Family owned businesses, when run correctly by the right family members, can be wildly successful. But when they’re dysfunctional, family businesses can be a real nightmare for everyone involved – and even destroy families and their financial well being.

There’s no question that our own flesh and blood can offer a level of loyalty, trust, commitment and vested interest in the business’ long-term success that’s not usually given by those who aren’t our family. On the flip side, things can quickly get ugly with family members who feel jealousy, resentment, entitlement, greed and other emotions that can get in the way of sound business judgment. When problems occur, the more family members involved, the worse things can get. Moreover, family businesses can also chase away great non-family talent if they are not sensitive to their needs.

While family owned businesses are the backbone of the U.S. economy, many family businesses fail or are sold before the next generation has taken the reins. I watched firsthand the third generation of two families kill a business. It could have been avoided if they had been more rational or had proper legal documents in place.

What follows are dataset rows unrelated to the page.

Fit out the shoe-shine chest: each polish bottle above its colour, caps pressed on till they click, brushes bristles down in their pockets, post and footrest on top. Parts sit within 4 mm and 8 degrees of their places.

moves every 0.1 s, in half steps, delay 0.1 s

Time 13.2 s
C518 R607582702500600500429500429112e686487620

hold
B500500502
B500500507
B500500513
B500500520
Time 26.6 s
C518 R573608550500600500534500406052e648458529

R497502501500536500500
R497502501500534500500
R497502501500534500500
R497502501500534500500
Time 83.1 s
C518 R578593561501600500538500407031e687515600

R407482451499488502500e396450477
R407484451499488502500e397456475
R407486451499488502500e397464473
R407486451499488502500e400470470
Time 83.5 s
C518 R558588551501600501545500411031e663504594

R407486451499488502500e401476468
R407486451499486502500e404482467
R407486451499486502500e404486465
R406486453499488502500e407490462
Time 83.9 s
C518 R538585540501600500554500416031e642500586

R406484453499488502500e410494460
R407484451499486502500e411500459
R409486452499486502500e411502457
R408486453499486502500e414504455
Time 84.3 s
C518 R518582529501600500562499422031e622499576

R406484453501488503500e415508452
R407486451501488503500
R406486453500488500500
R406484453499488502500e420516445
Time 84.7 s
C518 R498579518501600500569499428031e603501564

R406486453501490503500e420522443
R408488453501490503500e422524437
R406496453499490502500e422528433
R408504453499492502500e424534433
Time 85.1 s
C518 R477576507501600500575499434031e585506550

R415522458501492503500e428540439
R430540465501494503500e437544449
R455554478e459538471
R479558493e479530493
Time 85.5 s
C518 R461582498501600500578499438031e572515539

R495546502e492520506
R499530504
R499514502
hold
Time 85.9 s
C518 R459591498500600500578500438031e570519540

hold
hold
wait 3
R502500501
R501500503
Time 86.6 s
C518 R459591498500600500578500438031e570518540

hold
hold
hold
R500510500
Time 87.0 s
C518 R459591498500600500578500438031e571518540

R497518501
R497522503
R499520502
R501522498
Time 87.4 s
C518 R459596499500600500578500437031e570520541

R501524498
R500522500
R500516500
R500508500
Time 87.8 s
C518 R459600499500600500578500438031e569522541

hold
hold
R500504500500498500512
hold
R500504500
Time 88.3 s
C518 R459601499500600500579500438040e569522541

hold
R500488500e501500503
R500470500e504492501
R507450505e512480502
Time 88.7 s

Having spent decades counseling owners of family businesses in all sorts of industries, not to mention having worked very successfully in several businesses with my own family members, including at Cassel Salpeter, I’ve pretty much seen it all. Here are a few important things I’ve learned that are critical for those who want to sustain healthy family owned businesses and healthy family relationships:

1. Plan ahead. Simply put, you have to put in place the equivalent of a “business pre-nup.” Work with qualified legal and financial advisors to develop appropriate written agreements such as shareholder or partnership agreements that include succession plans and buy-sell provisions. We all know couples that have built fabulous businesses together – only to see those businesses fall apart at tremendous financial and emotional expense when they divorce. Same goes for siblings who fight turf wars after the parent who owned the family business passes away or retires, and one sibling wants to run the business while the others want to sell or take out money. Too often, these matters end up in court because people failed to plan in advance. It’s important to have plans in place when dealing with family so everyone knows where they stand and agrees in advance to what can and cannot be done.

2. Communicate. In fact, over-communicate. Most families don’t do this very well or often enough. It becomes difficult to handle issues because the family members don’t know how to discuss their opinions, reach consensus and make decisions efficiently. So talk it out. Lack of communication is one of the main causes of litigation and failure in family businesses.

Need help? There are plenty of business psychologists and coaches who specialize in helping family businesses. Don’t wait until things go wrong to consult professionals.

Years ago, a couple contacted me for advice regarding their plans to sell their business. Although they had spent years grooming their very capable son to eventually take over the business and he was doing a great job, they decided to begin entertaining buyout offers without consulting him.

I reminded them that if they sold the business without their son’s involvement or consent, they might burn their relationship with him and his wife and never get to see their grandchildren. I recommended they discuss their plans upfront with their son, bring him into the process and, if they still wanted to sell the business, offer to sell it to him first rather than anyone else. A few weeks later, they sent me a bottle of champagne and a note that read: “Thank you. You saved our family and our business.”

3. Be picky. Recognize that not everyone is good for the business or should be in the business. Yes, even family members must understand that the “there’s always a place for you here” school of thought may not be in everyone’s best interest. Some companies are populated by next-generation members who failed in other businesses or spent the early part of their careers as aspiring athletes, artists, ormusicians before ascending to leadership positions as unprepared 40-somethings – clearly not a good business model. Finding the right positions for the right people is crucial. Not everyone is CEO material.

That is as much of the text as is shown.